Let $F_4$ be the field ${\{\overline{00}, \overline{01}, \overline{10}, \overline{11}}\}$, where the elements are in $F_2^2$, which has the $+$ operation of bitwise addition, $00 = \mathbf{0}$, the zero element of $F_4$, $01 = \mathbf{1}$, the one in $F_4$ and the following ( sorry I do not know how to create a multiplication table on latex); $ \overline{10}*\overline10 = \overline{11}, \overline{10} * \overline{11} = \overline{01}, \overline{11} * \overline{11} = \overline{10}$.

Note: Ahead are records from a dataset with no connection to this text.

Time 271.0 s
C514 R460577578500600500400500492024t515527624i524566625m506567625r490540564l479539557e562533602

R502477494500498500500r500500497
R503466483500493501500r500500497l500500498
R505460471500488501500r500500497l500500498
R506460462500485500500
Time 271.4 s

Let $\mathbf{\alpha} = \overline{10}$
Let $Z$ be the 4-ary linear code with generator matrix $\ G= \left[ {\begin{array}{cccccc} 1 & 0 & 0 & 1 & \alpha & \alpha\\ 0 & 1 & 0 & \alpha & 1 & \alpha\\ 0 & 0 & 1 & \alpha & \alpha & 1\\ \end{array} } \right] $
Now, I want to show that $W_Z(x,y) = x^6 + 3f(x,y)$, where f(x,y) is a polynomial with integer coefficients.

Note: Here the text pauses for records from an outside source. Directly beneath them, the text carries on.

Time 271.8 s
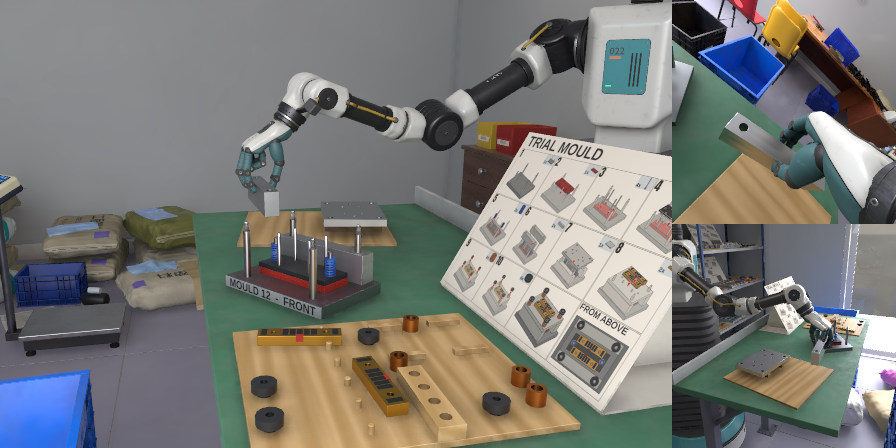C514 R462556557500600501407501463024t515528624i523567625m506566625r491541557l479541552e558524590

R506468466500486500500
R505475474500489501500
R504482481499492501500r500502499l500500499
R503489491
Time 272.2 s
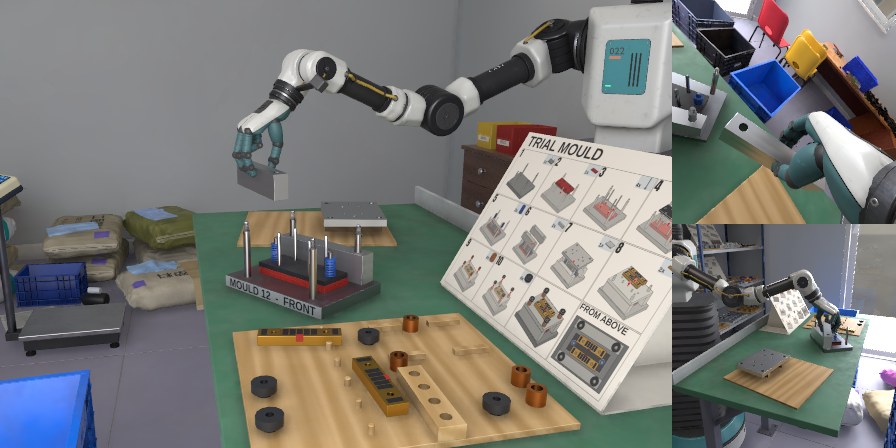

Now, I know $W_Z(x,y) = \sum_{\mathbf{z} \in Z} x^{(n - w(\mathbf{z}))}y^{w(\mathbf{z})}$, where $w(\mathbf{z})$ is the weight of a codevector $\mathbf{z} \in Z$.

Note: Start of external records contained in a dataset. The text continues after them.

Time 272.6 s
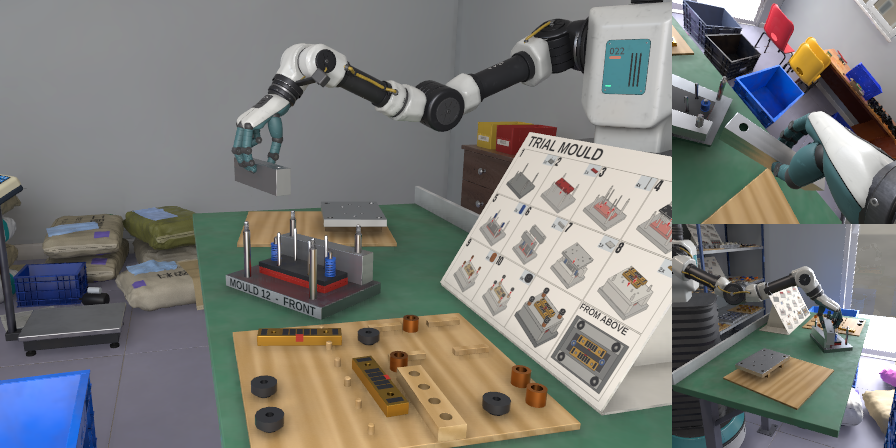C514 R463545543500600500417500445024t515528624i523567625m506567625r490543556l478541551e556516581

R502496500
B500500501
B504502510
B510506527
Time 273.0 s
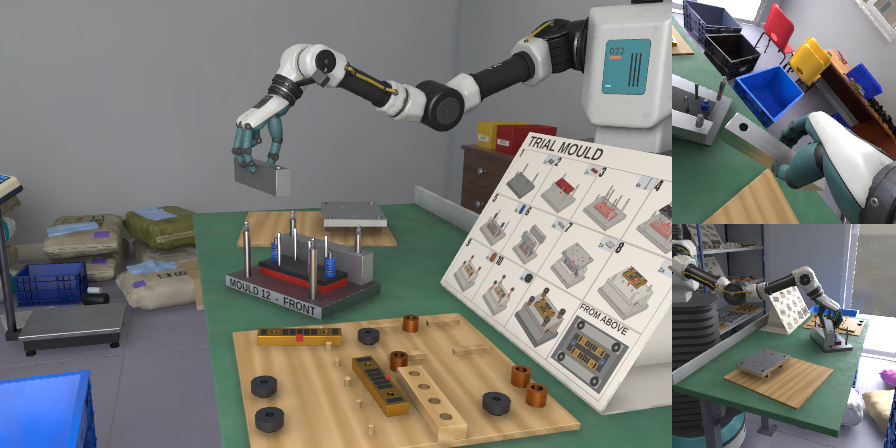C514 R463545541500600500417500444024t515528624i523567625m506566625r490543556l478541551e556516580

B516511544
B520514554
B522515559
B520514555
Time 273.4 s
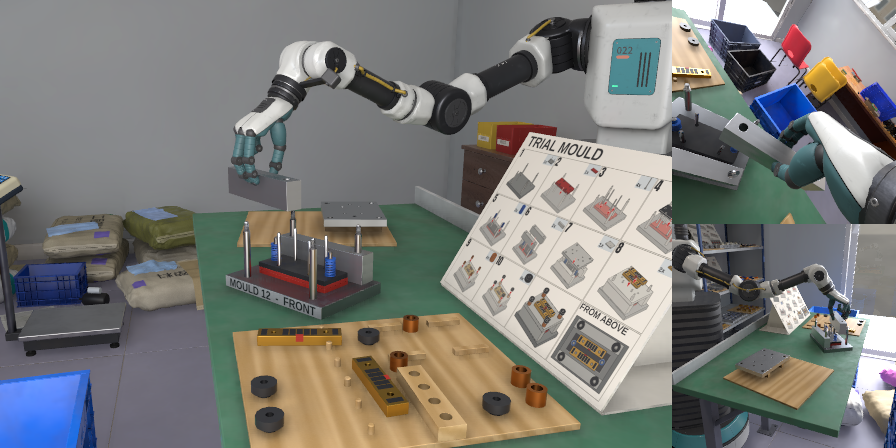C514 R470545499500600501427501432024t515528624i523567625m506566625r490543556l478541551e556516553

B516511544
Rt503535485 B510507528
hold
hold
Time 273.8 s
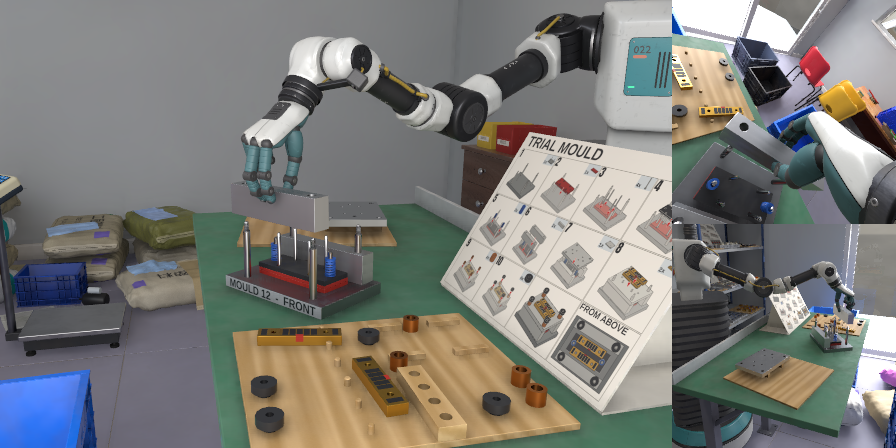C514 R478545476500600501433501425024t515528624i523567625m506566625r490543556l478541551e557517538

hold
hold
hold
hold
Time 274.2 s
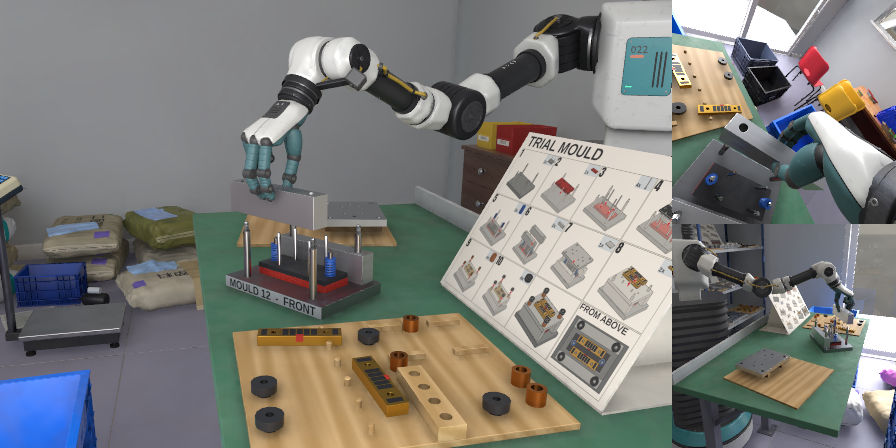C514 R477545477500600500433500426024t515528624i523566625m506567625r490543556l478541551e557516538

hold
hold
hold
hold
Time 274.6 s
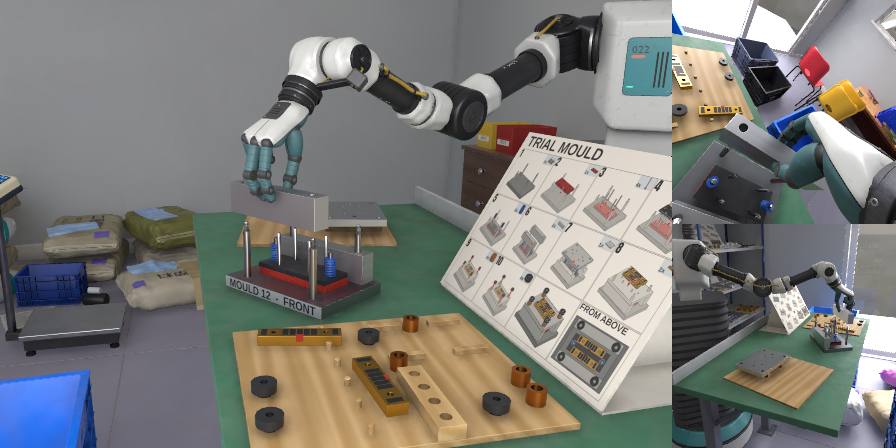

Now,I know tht the $x^6$ term comes from there being one codevector with weight $\mathbf{0}$, so the problem is reduced to showing that for all $ i = 1,...,6$ , the number of codevectors $ \in Z$ of weight $i$ is divisible by 3. This is where I'm stuck; any help would be appreciated!
Hint: If $\bf{z}$ is a codeword, then $\alpha\bf{z}$ and $\alpha^2\bf{z}$ are codewords of the same Hamming weight. They differ from each other unless _____ (you fill in the blank).